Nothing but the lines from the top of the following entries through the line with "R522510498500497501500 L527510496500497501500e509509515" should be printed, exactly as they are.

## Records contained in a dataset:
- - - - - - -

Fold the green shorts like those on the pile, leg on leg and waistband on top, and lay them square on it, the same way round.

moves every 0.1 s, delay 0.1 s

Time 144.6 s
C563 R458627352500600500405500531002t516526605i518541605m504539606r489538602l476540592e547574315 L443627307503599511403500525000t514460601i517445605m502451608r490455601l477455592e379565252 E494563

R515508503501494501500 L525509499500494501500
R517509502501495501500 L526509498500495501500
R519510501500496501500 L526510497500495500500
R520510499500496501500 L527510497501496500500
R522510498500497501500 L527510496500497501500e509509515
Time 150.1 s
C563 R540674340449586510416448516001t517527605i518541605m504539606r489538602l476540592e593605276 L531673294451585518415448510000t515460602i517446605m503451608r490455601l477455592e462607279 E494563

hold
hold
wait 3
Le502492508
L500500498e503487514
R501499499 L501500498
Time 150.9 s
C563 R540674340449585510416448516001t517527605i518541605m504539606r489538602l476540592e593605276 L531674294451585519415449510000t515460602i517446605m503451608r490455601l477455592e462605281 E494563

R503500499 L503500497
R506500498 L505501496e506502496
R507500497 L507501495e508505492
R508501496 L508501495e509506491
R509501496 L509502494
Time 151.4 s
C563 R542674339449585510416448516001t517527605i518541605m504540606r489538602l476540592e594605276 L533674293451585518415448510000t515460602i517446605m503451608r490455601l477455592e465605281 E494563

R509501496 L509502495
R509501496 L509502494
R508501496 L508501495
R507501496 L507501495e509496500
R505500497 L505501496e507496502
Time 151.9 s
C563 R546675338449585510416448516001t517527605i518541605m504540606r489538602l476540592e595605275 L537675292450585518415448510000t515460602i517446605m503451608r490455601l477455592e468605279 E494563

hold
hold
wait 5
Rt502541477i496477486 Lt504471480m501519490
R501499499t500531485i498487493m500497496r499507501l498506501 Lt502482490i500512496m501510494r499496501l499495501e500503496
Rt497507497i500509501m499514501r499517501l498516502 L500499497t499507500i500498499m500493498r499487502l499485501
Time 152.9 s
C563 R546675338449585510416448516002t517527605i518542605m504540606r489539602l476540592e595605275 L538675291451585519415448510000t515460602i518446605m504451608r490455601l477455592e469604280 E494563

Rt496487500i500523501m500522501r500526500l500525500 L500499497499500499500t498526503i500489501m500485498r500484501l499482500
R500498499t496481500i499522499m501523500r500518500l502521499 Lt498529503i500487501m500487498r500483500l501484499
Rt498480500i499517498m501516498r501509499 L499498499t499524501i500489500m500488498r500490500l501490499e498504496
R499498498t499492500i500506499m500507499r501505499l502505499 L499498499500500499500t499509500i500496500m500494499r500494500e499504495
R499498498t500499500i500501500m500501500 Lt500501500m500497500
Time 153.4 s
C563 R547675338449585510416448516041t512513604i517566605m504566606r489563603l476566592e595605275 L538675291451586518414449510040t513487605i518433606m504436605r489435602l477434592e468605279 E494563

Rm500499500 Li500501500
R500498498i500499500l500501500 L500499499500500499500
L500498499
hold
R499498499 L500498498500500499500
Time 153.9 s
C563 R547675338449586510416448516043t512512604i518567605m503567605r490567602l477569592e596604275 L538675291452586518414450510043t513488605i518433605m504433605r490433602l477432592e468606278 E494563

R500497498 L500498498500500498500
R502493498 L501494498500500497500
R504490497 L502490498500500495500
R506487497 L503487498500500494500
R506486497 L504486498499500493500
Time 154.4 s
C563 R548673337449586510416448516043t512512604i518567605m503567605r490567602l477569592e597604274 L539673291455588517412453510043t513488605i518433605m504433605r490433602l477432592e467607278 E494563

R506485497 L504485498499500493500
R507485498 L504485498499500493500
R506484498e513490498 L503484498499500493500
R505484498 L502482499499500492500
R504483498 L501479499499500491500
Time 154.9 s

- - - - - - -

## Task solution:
Fold the green shorts like those on the pile, leg on leg and waistband on top, and lay them square on it, the same way round.

moves every 0.1 s, delay 0.1 s

Time 144.6 s
C563 R458627352500600500405500531002t516526605i518541605m504539606r489538602l476540592e547574315 L443627307503599511403500525000t514460601i517445605m502451608r490455601l477455592e379565252 E494563

R515508503501494501500 L525509499500494501500
R517509502501495501500 L526509498500495501500
R519510501500496501500 L526510497500495500500
R520510499500496501500 L527510497501496500500
R522510498500497501500 L527510496500497501500e509509515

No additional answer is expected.